Понятно, что из романа я запомнил и кое-что еще — например, знаменитую притчу о поселянине, всю жизнь простоявшем у ворот, умоляя привратника пропустить его, а тот не пускал. «Никому сюда входа нет, эти врата были предназначены для тебя одного! Теперь пойду и запру их», — закричал привратник, когда проситель «начал отходить». В моей памяти этот отрывок долгие годы хранился слегка искаженным: дождавшись, когда проситель умрет, стражник сказал сам себе: пойду запру ворота, они были предназначены для него. Важно ли было для Кафки, чтобы смотритель обращался не к себе, а к еще живому поселянину? Полагаю, что да. Фиксация мгновения перехода из этого мира в мир иной придавала эпизоду драматизм и динамизм, приглушенные моей памятью.

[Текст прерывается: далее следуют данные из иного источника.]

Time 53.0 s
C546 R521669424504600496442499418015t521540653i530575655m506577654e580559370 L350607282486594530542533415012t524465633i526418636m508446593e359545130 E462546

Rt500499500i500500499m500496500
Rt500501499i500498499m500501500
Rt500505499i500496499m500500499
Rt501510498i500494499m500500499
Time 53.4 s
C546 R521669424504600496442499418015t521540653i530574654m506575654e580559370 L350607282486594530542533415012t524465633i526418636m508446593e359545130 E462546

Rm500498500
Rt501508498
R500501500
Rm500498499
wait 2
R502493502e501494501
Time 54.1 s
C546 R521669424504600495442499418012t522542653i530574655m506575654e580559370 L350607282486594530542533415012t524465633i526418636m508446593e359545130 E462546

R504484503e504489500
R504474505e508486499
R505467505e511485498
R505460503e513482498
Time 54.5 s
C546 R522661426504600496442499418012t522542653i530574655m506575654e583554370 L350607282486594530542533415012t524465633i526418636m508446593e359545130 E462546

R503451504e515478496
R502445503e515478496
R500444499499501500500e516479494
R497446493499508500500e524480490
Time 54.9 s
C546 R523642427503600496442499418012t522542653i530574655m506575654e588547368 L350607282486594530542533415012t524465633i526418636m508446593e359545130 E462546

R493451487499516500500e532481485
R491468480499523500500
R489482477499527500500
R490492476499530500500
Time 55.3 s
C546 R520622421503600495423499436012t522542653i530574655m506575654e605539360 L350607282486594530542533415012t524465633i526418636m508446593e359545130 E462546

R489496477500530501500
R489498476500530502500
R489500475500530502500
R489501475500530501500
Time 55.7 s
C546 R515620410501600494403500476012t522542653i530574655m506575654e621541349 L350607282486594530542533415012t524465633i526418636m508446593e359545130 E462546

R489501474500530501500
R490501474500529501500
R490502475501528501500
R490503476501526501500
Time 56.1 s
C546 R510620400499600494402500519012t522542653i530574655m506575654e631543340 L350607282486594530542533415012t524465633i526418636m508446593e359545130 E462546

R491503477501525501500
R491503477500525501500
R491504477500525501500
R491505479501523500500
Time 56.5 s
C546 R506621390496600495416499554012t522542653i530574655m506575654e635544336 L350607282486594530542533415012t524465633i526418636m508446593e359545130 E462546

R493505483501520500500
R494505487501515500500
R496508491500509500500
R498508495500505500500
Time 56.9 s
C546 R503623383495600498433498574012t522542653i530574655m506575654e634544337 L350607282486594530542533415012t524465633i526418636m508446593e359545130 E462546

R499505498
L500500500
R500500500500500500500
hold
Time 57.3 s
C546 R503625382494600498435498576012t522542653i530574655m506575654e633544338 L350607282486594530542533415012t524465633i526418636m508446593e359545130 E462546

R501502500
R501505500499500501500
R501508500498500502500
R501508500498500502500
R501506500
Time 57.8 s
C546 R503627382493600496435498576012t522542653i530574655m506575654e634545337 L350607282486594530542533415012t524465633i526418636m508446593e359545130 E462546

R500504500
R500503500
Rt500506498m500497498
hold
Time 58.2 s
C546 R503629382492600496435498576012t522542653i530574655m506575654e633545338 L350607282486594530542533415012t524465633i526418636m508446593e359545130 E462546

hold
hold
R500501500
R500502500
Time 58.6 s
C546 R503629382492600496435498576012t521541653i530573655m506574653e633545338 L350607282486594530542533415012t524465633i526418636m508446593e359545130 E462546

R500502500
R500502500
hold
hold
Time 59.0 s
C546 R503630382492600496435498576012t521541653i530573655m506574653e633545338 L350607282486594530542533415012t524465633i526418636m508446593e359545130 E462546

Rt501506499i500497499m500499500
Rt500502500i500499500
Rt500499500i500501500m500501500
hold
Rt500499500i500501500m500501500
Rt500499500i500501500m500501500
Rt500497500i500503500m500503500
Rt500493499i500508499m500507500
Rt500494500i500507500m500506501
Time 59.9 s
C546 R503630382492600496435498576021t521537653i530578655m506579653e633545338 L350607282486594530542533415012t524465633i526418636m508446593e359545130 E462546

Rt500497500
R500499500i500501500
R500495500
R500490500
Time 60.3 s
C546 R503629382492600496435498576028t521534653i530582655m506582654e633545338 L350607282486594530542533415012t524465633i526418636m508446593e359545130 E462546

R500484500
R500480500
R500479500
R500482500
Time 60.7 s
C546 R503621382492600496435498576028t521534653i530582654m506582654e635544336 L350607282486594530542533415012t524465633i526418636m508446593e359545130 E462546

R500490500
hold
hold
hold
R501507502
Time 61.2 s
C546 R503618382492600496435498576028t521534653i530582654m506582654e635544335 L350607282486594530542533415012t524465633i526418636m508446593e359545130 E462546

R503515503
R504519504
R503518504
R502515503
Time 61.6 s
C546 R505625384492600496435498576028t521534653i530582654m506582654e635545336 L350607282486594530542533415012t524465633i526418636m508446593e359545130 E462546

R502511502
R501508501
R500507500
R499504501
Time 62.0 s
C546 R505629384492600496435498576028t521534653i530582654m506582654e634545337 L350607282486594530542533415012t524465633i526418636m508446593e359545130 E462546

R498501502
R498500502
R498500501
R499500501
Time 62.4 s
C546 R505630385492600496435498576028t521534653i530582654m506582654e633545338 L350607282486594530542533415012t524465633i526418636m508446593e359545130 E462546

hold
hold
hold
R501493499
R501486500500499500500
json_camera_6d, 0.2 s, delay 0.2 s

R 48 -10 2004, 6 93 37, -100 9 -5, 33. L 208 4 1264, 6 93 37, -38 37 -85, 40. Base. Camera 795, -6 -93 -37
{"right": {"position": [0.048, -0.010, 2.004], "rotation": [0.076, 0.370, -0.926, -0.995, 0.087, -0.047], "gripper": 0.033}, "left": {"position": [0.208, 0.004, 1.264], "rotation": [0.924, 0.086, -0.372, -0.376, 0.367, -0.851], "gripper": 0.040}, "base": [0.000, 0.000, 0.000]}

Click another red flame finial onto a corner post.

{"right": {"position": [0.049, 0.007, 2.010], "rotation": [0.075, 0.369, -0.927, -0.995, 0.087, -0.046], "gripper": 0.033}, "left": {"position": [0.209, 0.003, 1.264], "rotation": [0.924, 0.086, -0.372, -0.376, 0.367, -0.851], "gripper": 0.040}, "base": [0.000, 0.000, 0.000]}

Еще запомнил из «Процесса», как адвокат постелил себе и устроился на ночлег прямо у двери подзащитного, так что тот, выходя из комнаты по нужде, должен был перешагивать через его тело (мелкое неудобство). Кстати — очень сновидческий момент (независимо от символической интерпретации перешагивания через тело, мне малоинтересной — как тогда, так и сейчас).

Из Пруста я тоже мало что запомнил. Первые 18 лет моей жизни в США ушли на чтение «В поисках утраченного времени». Конечно, не только на это. Параллельно я читал и кое-что еще. С Прустом я строго придерживался правила: читать только летом, в солнечную погоду, при купании в естественных или искусственных водоемах. Щурясь от солнечных лучей, впитывал, смакуя, каждую фразу, иная из которых превышала длиной целую страницу. Закончив (несколько лет назад) последний том, я решил пойти по второму кругу, тем более что, пока читал, я забыл, что случилось в первых томах. Скорее всего, ничего не случилось. Вся прелесть общения с Прустом — это то, что его тексты невозможно запоминать. Их потребление происходит одновременно с забвением. В этом, быть может, и заключается главный (и, кажется, не разгаданный) смысл названия «В поисках утраченного времени». Чтение Пруста моделирует одновременно процесс и воспоминания (внутри текста), и забвения (самого текста). В этом и заключается ценность этой книги. Её можно потреблять только «на месте», но нельзя унести с собой. Некоторые со мной не согласятся и даже скажут, что чтение Пруста (а быть может, и чтение вообще) и есть потерянное навсегда время. Я так не считаю.

Лирический герой

Как известно, для написания внятной художественной прозы необходимо, чтобы у автора были:

    Фантазия и воображение. Интеллект и остроумие. Способность изъясняться стилем, свободным от штампов. Способность к созданию лирического героя (далее по тексту — ЛГ).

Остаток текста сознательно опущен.